Michell married Julia on 24 December 2002, and they moved to France in 2003. In France he was able to spend more time developing his ideas and revisiting old ones such as the fashion models he and Sally Tuffin had collaborated on in 1985. He installed a gas kiln. In 2005, he design 2 more limited edition Walking Ware teasets using porcelain rather than earthenware. Here he found time to develop his personal work whilst also making teapots for collectors.

=== Last years and exhibiting works ===
Michell held his last exhibition of pots and paintings in England in 2013. Paintings in oil included several series, one of the French countryside surrounding the studio where he lived and worked, another a series of studies concerning the alteration of colour according to the light conditions, painted whilst staying on Le Point de Raz, the most Westerly point in Brittany.

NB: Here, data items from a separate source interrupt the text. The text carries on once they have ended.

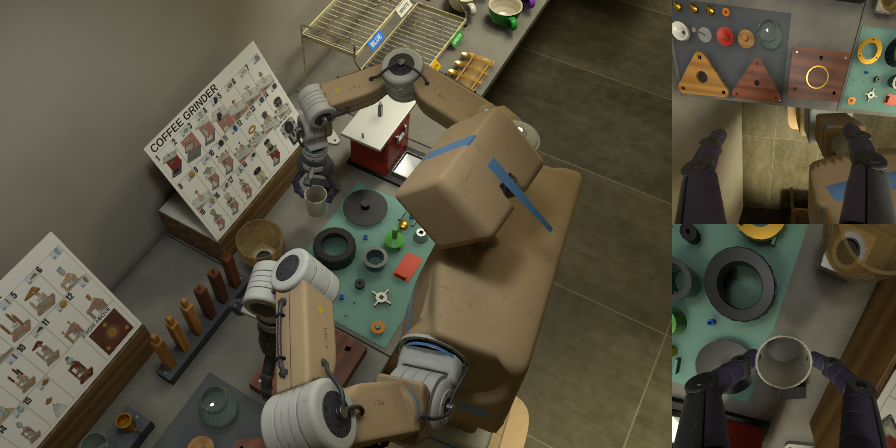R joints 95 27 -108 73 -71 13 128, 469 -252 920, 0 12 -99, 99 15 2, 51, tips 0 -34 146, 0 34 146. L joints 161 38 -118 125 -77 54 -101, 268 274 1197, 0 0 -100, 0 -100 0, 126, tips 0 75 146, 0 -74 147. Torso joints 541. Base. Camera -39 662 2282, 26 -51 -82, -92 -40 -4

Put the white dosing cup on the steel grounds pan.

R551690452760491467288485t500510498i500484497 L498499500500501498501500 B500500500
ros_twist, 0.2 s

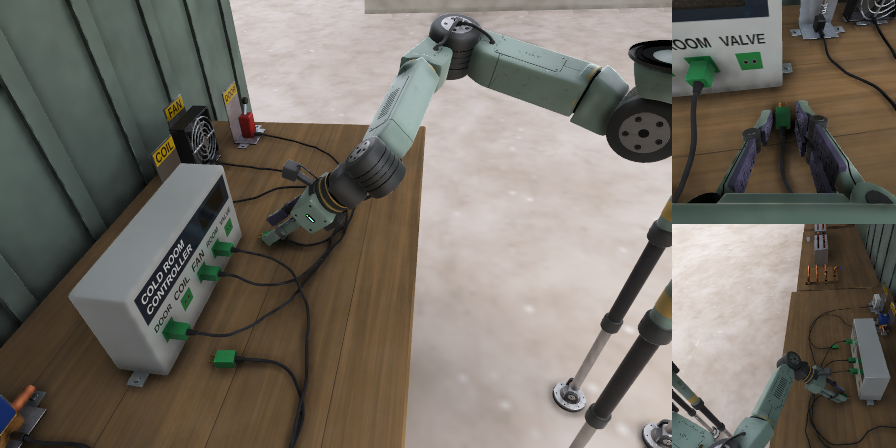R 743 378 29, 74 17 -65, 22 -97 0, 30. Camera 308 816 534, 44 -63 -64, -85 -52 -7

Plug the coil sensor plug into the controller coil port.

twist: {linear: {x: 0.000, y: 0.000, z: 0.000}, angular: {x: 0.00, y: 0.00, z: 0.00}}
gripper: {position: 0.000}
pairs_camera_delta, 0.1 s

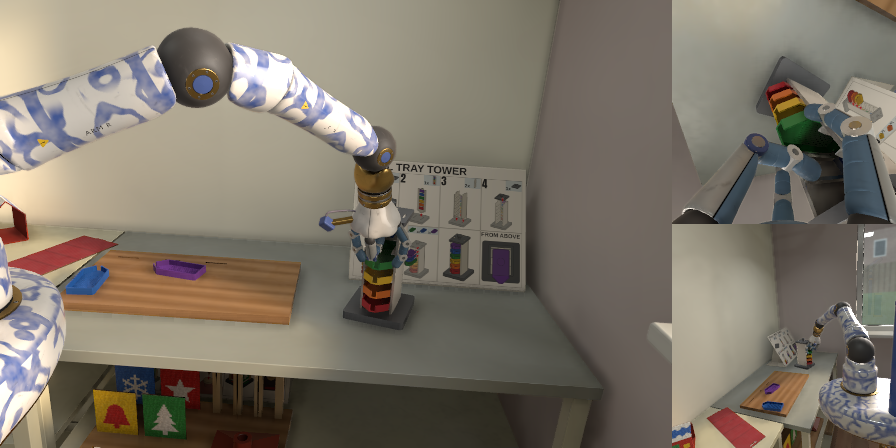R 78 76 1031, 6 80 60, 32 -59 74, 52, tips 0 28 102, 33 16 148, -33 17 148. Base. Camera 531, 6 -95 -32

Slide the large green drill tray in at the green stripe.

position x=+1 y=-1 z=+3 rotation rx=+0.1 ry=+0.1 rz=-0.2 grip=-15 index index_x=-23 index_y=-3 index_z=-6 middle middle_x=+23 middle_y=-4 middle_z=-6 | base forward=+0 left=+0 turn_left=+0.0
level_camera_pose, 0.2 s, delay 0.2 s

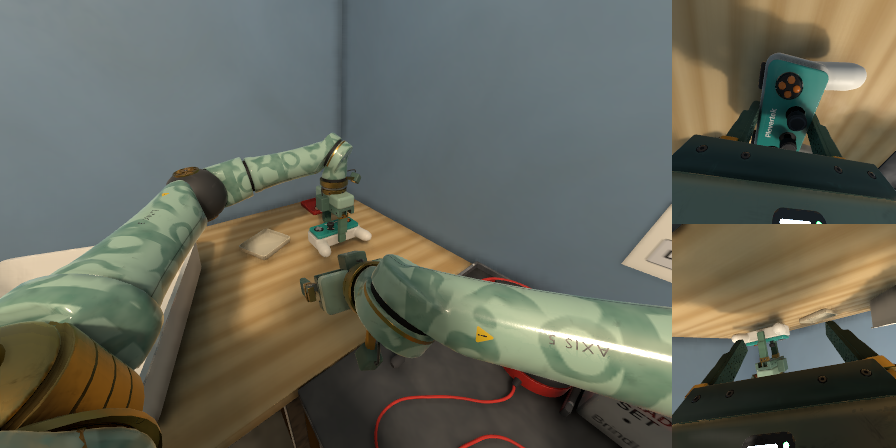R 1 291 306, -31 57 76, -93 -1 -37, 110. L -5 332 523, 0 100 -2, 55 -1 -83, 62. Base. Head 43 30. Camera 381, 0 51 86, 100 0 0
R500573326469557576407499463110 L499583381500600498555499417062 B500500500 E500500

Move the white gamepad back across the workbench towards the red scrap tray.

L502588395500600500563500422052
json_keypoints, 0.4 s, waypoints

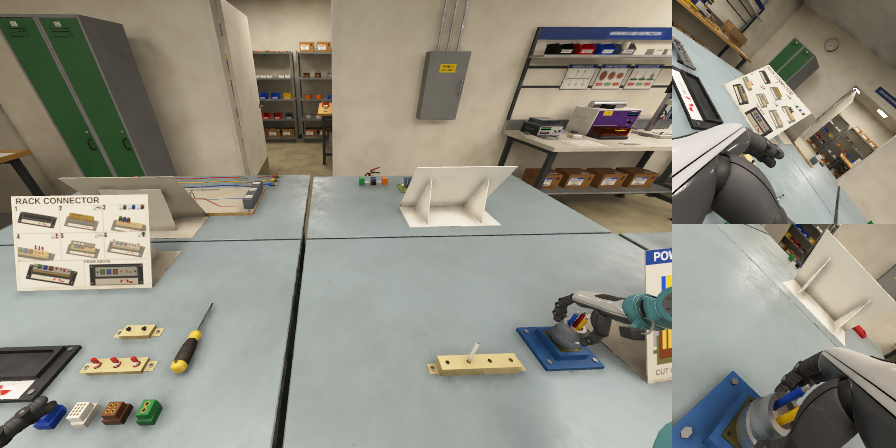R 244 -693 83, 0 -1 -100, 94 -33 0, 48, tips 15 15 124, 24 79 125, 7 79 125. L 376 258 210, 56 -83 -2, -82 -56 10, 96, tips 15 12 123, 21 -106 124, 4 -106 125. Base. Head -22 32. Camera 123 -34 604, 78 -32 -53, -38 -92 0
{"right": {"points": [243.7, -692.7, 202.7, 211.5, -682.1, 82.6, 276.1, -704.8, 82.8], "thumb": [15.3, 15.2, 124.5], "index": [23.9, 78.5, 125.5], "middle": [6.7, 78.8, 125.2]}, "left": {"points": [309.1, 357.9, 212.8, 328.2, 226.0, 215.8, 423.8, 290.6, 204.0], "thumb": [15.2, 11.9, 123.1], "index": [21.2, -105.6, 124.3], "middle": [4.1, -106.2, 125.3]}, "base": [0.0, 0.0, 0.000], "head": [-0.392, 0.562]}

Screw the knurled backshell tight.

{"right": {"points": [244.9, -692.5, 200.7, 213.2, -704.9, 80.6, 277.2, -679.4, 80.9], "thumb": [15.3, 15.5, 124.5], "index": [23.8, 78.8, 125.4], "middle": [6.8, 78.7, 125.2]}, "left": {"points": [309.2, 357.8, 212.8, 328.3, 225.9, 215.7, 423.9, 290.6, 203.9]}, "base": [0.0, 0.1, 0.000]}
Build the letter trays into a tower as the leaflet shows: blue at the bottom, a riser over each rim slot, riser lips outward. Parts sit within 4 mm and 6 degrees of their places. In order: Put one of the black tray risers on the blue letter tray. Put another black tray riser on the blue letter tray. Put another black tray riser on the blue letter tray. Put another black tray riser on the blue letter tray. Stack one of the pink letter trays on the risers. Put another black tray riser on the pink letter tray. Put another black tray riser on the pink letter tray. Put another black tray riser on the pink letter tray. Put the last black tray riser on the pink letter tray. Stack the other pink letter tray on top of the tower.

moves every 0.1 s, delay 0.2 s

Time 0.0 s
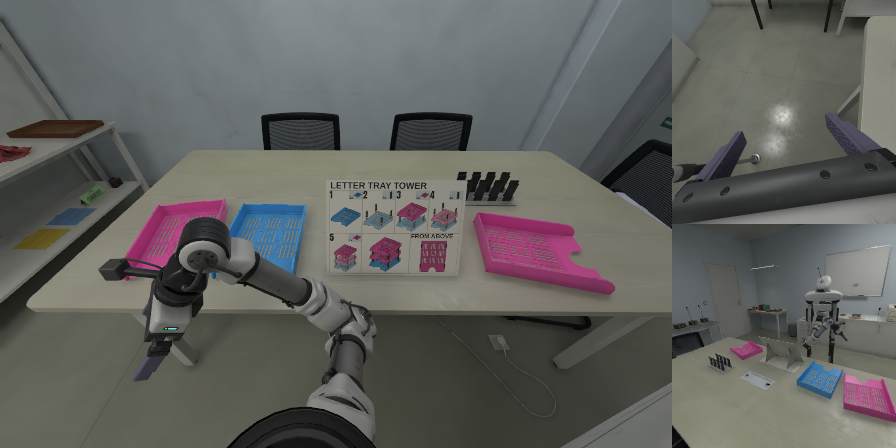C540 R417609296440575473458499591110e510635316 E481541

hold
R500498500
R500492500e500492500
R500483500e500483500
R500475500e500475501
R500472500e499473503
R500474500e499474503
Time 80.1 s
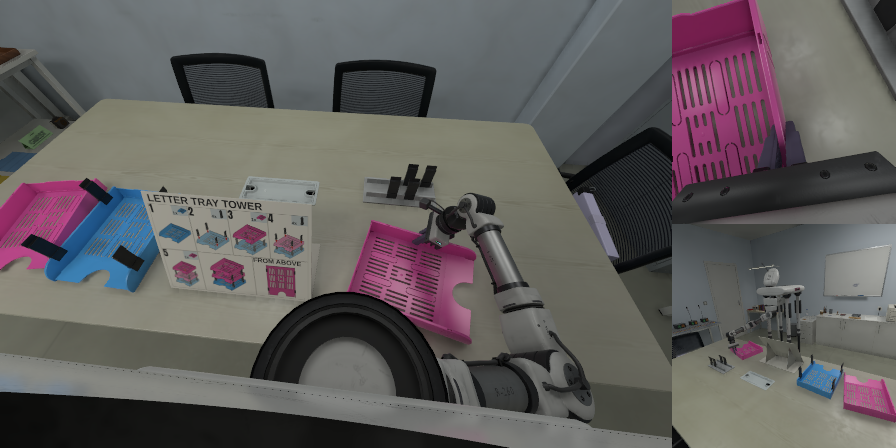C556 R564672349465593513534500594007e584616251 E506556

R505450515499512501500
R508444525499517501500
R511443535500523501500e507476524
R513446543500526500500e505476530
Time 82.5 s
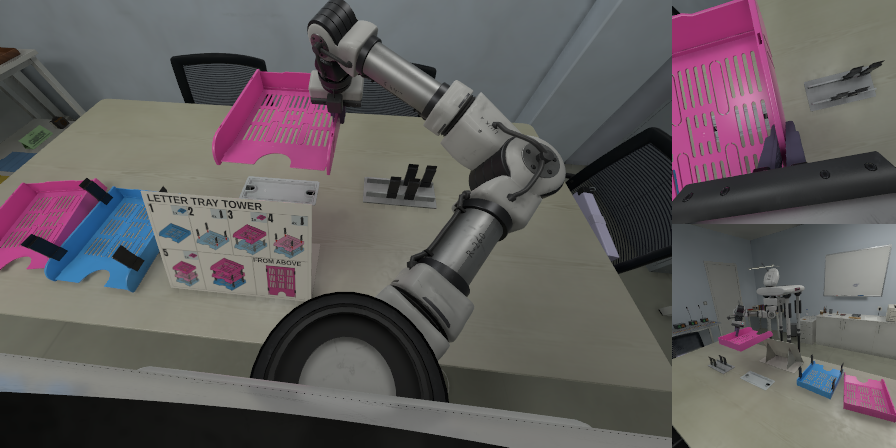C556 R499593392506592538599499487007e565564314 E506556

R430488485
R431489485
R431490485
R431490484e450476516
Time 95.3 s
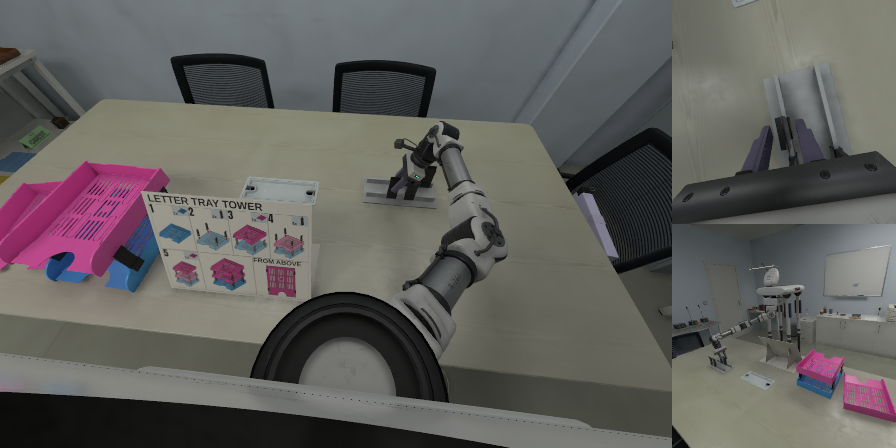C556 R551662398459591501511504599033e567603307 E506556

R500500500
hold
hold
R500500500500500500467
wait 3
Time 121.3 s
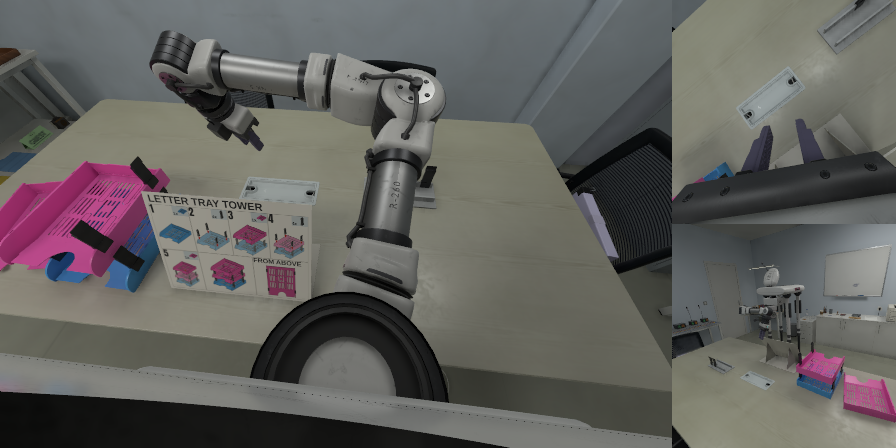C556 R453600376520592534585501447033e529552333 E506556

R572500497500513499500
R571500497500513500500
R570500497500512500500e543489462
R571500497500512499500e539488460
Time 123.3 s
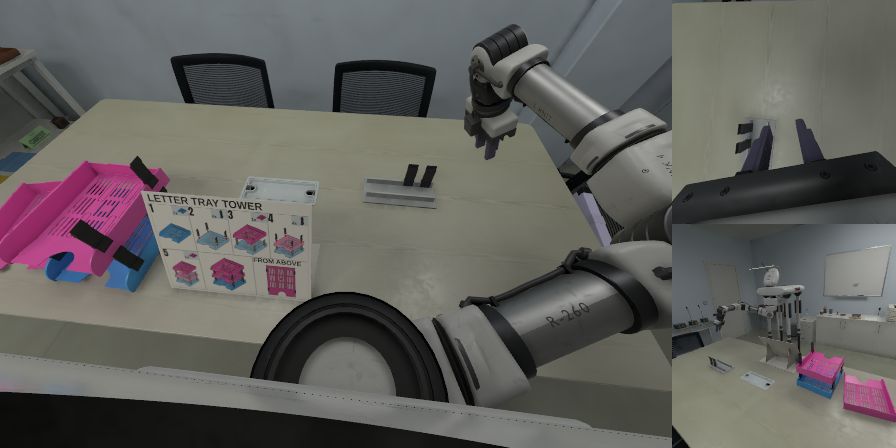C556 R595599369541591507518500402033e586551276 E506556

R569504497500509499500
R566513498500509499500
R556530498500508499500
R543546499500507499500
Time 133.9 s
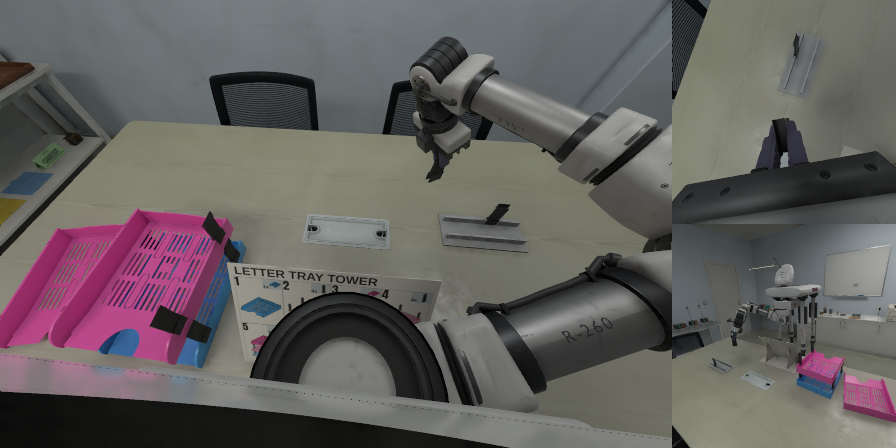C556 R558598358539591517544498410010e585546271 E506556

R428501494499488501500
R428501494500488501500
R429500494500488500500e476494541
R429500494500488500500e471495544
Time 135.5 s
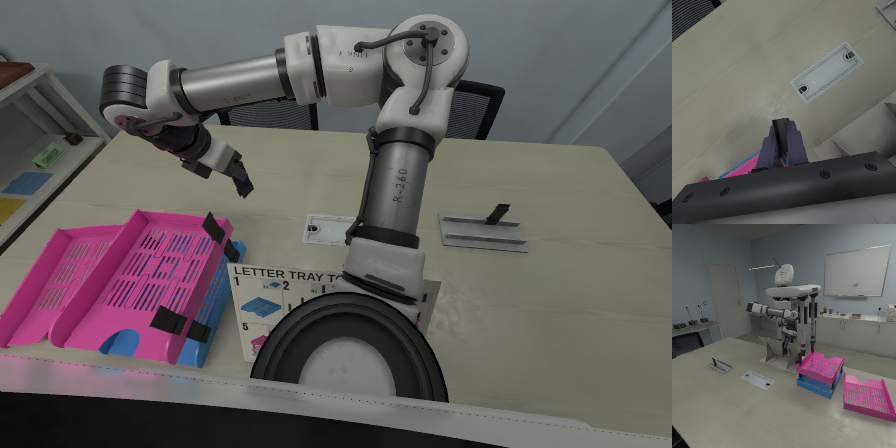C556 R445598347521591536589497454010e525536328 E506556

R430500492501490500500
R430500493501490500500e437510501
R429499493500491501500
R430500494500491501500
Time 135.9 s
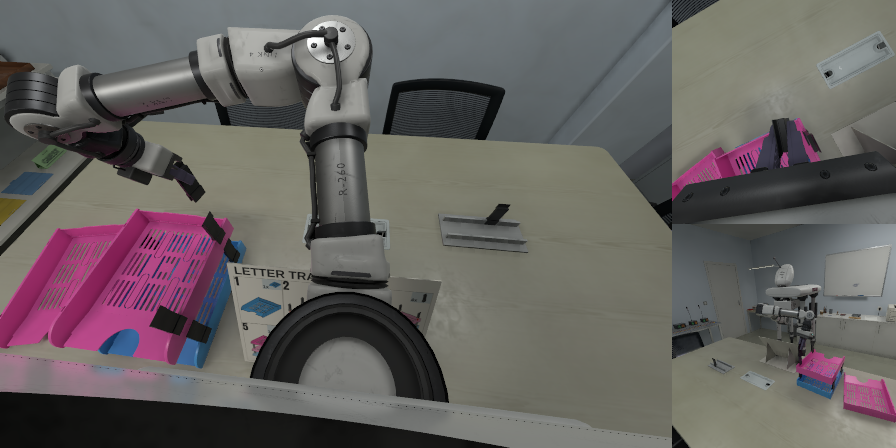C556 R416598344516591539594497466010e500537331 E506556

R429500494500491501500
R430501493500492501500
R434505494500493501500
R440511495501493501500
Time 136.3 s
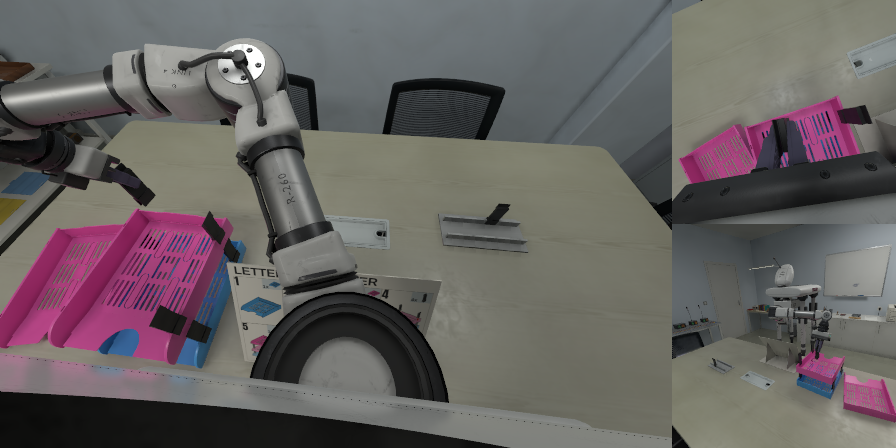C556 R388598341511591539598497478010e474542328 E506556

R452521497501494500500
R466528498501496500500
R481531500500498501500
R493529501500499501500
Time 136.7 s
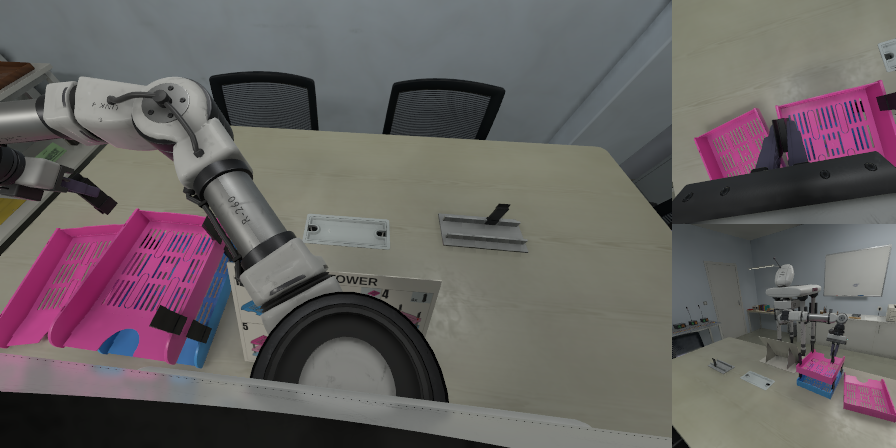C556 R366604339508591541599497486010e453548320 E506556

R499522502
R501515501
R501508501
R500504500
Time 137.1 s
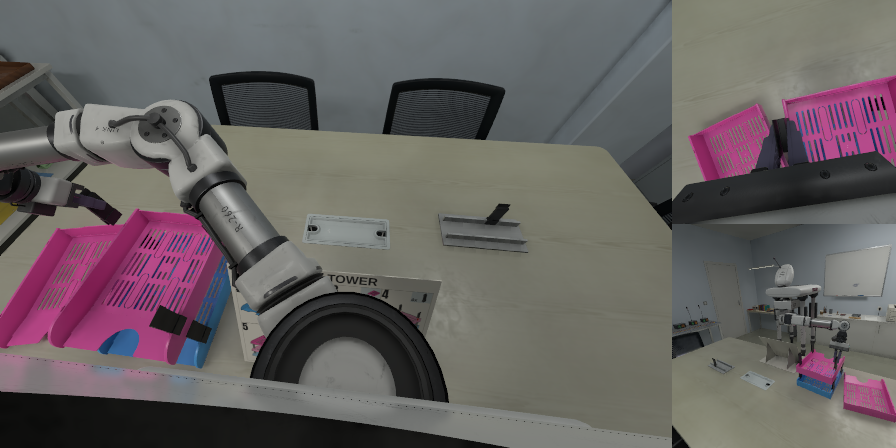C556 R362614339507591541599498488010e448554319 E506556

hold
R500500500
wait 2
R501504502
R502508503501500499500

A year before he died he finished a long series of oil paintings of his wife Julia.

Julia and her pets, oil on canvas, 2016

He wrote and published a mystery novel, The Salt Glaze Murders and he cut hazel from the French hedgerows to make a series of greenwood chairs.

From 2014, due to the persistence of a respiratory illness, he began to spend the winters in the Algarve in Portugal with his wife, Julia and her 4 dogs. Here he built a brick kiln to fire a series of large clay sculptures that he had begun in France. He also spent time experimenting with oils and writing his second book which is unfinished.

His work is held in museum collections including the V&A, Glasgow City Museum, the Norwich Castle Museum, the Potteries Museum & Art Gallery in Staffordshire, and the Bramah Tea and Coffee Museum in London.

He died unexpectedly on the night of 11 April 2018, after a short illness.